The same is true for business. Ren Zhengfei is right. There is no need to rationalize. If tofu is made well people will buy it. There is a model of business schools in this world whereby courses are sold to make money and induce everyone to make quick progress. But the real best educational institutions are Harvard and Yale. They first teach principles. They expect graduates to donate money to them, so they must find a way to educate the students well.
LatePost: But you attended China Europe Business School and Lakeside College.
Tang: I had nothing to do back then. I never felt that class was important – I made friends and left.
LatePost: Who is a true friend in your heart?
Tang: I once told freshmen at China Europe Business School that there should be four principles in business school: First, do not face opportunities, but face future trends. Second, don’t make business partners, but make friends of the soul. Many people go to business schools to do business, and these kinds of people get worse and worse. I think a CEO is very lonely and needs some people to drink and chat. The third is not only to look for things that change, but to look for things that are unchanged.
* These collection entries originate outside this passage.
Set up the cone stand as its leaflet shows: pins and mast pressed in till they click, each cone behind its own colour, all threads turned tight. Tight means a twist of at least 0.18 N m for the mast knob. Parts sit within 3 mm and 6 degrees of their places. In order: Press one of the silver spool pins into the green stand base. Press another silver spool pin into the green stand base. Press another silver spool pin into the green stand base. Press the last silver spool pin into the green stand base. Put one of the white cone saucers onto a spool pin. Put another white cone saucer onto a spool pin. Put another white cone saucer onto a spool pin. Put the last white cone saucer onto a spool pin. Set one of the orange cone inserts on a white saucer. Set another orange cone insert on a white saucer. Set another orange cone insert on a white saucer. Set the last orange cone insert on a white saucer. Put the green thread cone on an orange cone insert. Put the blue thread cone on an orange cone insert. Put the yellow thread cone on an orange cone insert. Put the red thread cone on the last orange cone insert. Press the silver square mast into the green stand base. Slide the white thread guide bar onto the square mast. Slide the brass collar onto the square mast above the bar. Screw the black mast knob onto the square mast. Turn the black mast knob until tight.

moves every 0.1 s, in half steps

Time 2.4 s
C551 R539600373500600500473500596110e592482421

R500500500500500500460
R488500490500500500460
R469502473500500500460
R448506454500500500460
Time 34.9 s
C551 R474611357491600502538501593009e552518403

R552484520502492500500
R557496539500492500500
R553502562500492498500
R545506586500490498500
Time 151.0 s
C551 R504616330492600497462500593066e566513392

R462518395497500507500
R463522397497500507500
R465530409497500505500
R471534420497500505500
LatePost: It’s a good summary, but this is what Bezos said.
Tang: It doesn’t matter if I quote it. I like to study what the people who have made money say. Bezos, Jobs, Buffett, I don’t believe what others say.
LatePost: You like to use two words – one is “niubi” (a vulgar word loosely translated as “awesome”) and the other is “shabi” (another vulgar word meaning “idiot”) to describe things. Why?
Tang: Simple and direct.
LatePost: Are there more moderate descriptions?
Tang: Are moderate descriptions important? Most of my own situation is like this, occasionally “niubi” occasionally “shabi.”